4.3. Nanoparticles-based anti-aging agents

In this section, we mainly refer to some drugs that are currently considered to have anti-aging effects applied for AD. With the aid of nanoparticles, these anti-aging agents can improve the condition of AD more significantly via anti-inflammatory or alleviating pathological changes. Nanoparticles-based anti-aging treatments in AD are expected to exert promising anti-AD therapeutic efficacy in future studies.

4.3.1. Lipid-based NPs

Lipid-based NPs are usually stable and nontoxic spherical vesicles composed of one or more phospholipid layers and are well suited to brain drug delivery applications. Liposomes and solid lipid NPs (SLNs) are the most common types. The core of SLNs is biocompatible lipids, which can solubilize lipophilic molecules, while liposomes have a hydrophilic core (Furtado et al., 2018). Lipid-based NPs have the features of low toxicity and immunogenicity. However, the stability of lipid-based NPs in the gastrointestinal tract and drug loading capacity should be further improved.

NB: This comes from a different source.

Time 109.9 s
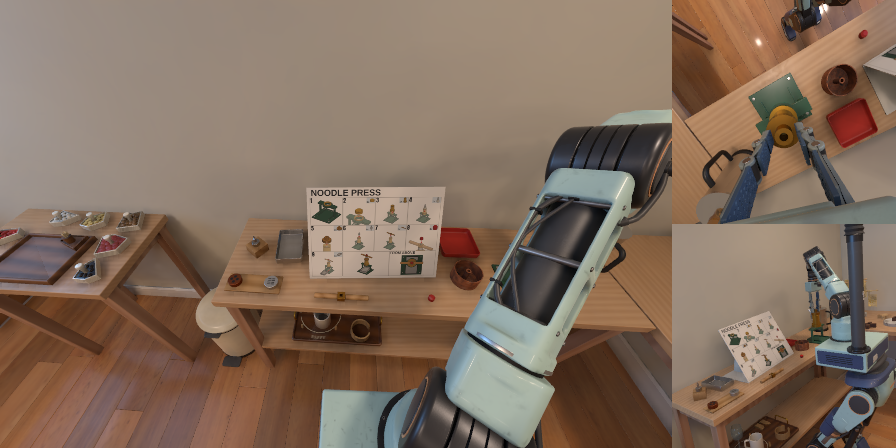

‘Naked’ liposomes can hardly carry drugs directly crossing through the BBB into the brain via passive transport. However, functionalized or modified liposomes to change the physical and chemical properties of the surface can bring the penetration capacity into full play by targeting transport; besides, these can also be designed to aim at specific targets related to AD (Ross et al., 2018). Curcumin-associated liposome delivery systems, for example, have a high affinity for Aβ plaques and, after being modified by PEGylated lipid coating, can attach anti-transferrin monoclonal antibodies for BBB transport mediation (Mourtas et al., 2014). In another study (Meng et al., 2015), a novel nanostructured lipid carrier (NLC), which was modified with lactoferrin (Lf) and loaded with curcumin (Cur-loaded Lf-mNLC), was designed for brain-targeted delivery. Lf-mNLC showed the maximum absorption of the brain capillary endothelial cells (which was 1.39 times higher than NLC) in vitro conditions, and Cur-loaded Lf-mNLC showed significant improvement in the pathological injury of neurons in rats. Another Lf functionalized liposome RMP-7-Lf-QU-LS, which is quercetin (QU) encapsulated liposome grafted with RMP-7 and Lf, could be recognized by capillary endothelial cells via Lf receptor (LfR) and enhanced the penetration capacity of QU with low cytotoxicity to BBB, as well as prevented Aβ caused neurodegeneration and improved the viability of neurons in vitro model (Kuo & Tsao, 2017). Researchers also designed quercetin- and rosmarinic acid-loaded liposomes with conjugated phosphatidic acid and apolipoprotein E (ApoE-QU-RA-PA-liposomes), which can effectively penetrate the BBB without damaging the BBB after ApoE modified and promote neurons recovery from Aβ induced neurotoxicity by degrading Aβ and anti-inflammation, both in vivo and in vitro (Kuo et al., 2020). The permeability of BBB of resveratrol-loaded SLNs functionalized by ApoE also increased significantly (1.8-fold higher) than non-functionalized SLNs. The entrapment efficiency of SLNs for resveratrol reached 90% and resveratrol was released in a controlled and linear manner at the target site (Neves et al., 2016). Other modes (insulin and insulin-like growth factors, low-density lipoprotein, cell-penetrating peptides, etc.) of functionalized lipid-based NPs had also been recommended (Ross et al., 2018).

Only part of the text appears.